EROTISMO TRANSGRESSOROlhos Livres, de Fábio Rogério

por Otávio Osaki Cruz

Apaziguado do olhar, envolto pela escuridão, um corpo feminino nu dança e vibra ao som da melodia de fundo. O primeiro minuto de Olhos Livres, de Fábio Rogério nos atiça o olhar e convida a enxergar aquilo que resplandece na escuridão, aquilo que se  movimenta e move o mundo em todas suas esferas de complexidade: o corpo.

Com uma reorganização dos arquivos que contaram com a presença de Carlos Reichenbach, artista e cineasta brasileiro com notável carreira em São Paulo no Cinema da Boca do Lixo, Rogério rearticula e revisiona as obras desse diretor, dando ênfase, no curta, aos caráteres político e contestador, ambos intimamente ligados ao corpo e à sua imposição, presentes nesses arquivos. A partir disso, começa-se a explorar as potencialidades do sexo, da sexualidade e do erotismo, todos como libertadores do condicionamento imposto pelos olhares moralistas e conservadores, dos olhares que aprisionam, buscando ditar como devemos nos (com)portar e nos posicionar diante do mundo. Manifestos verbais e corporais preenchem o curta e o costuram com a exequibilidade política do cotidiano, como o trabalho, de maneira a forjar uma antítese à rigidez conservadora do olhar. Se o olhar, então, em seu sentido castrador, domestica, Rogério faz questão de concatenar cenas que dinamitam tal sentido, estabelecendo e edificando uma relação de não-sentido, como uma ode ao sentir dos corpos e do sexo.

Sentir é palavra-chave. Sentir é libertador. Sentir o prazer, a raiva, o sexo, a indignação e, principalmente, a transgressão. Livrar-se, despir-se, descondicionar-se das “pretensas verdades” da burguesia liberal, como afirma um personagem, é transgredir e contestar toda a domesticação dos corpos que são oprimidos pela violência do dia-a-dia, seja pela sexualidade, cor, raça ou gênero.
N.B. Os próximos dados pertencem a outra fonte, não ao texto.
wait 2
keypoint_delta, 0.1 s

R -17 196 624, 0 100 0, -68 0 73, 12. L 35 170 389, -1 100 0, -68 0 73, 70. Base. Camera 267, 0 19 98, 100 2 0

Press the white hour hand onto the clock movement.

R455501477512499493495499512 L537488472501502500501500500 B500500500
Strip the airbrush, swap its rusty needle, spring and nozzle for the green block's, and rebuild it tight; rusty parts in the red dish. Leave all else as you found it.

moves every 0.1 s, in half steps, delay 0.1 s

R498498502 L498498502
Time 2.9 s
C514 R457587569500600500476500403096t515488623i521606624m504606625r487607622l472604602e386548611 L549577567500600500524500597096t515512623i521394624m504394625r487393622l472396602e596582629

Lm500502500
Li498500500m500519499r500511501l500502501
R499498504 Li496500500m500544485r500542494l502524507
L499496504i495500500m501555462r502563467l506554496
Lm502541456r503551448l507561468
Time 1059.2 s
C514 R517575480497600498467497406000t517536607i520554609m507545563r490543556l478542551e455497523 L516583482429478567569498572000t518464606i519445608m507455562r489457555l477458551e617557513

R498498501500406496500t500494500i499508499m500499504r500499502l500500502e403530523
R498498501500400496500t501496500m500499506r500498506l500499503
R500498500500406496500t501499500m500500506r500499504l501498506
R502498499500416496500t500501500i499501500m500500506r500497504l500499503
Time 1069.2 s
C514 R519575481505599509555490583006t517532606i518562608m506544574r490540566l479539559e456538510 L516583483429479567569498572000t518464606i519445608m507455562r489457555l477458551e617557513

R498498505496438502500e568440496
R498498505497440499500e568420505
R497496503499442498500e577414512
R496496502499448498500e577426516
É nesse sentido que a montagem e a trilha sonora do curta dialogam e criam a inquietação no espectador, convidando-o, mediante o incômodo ou o êxtase, a se posicionar e a questionar as suas verdades, quaisquer que elas sejam.

Libertando o olhar, o curta transita por muitas das obras do vasto repertório de Carlos Reichenbach, cuja heterogeneidade e inserção crítica às conjunturas históricas se refletem nessa remontagem. Não buscando uma unidade fechada e homogênea em si, algo que definitivamente encerraria a discussão, Rogério promove esta releitura e semeia leves dessincronias entre áudio e imagem no decorrer do projeto, de maneira a provocar e beliscar aquele que assiste. São fissuras e rupturas que abrem espaço para uma imersão reflexiva e livre para exploração dos sentidos.

“Eu gostaria demais de ver uma geração de provocadores, de rebeldes, de novos inventores e transgressores!”, é uma das provocações finais de Olhos Livres, um discurso de Reichenbach sobreposto a imagens de Avanti Popolo, filme com sua participação lançado dois anos após sua morte. Assim, incentivando o debate e a liberdade do corpo, tomando como base a libertação do olhar, temos um viva à arte erótica e à transgressão contínua das “pretensas verdades”.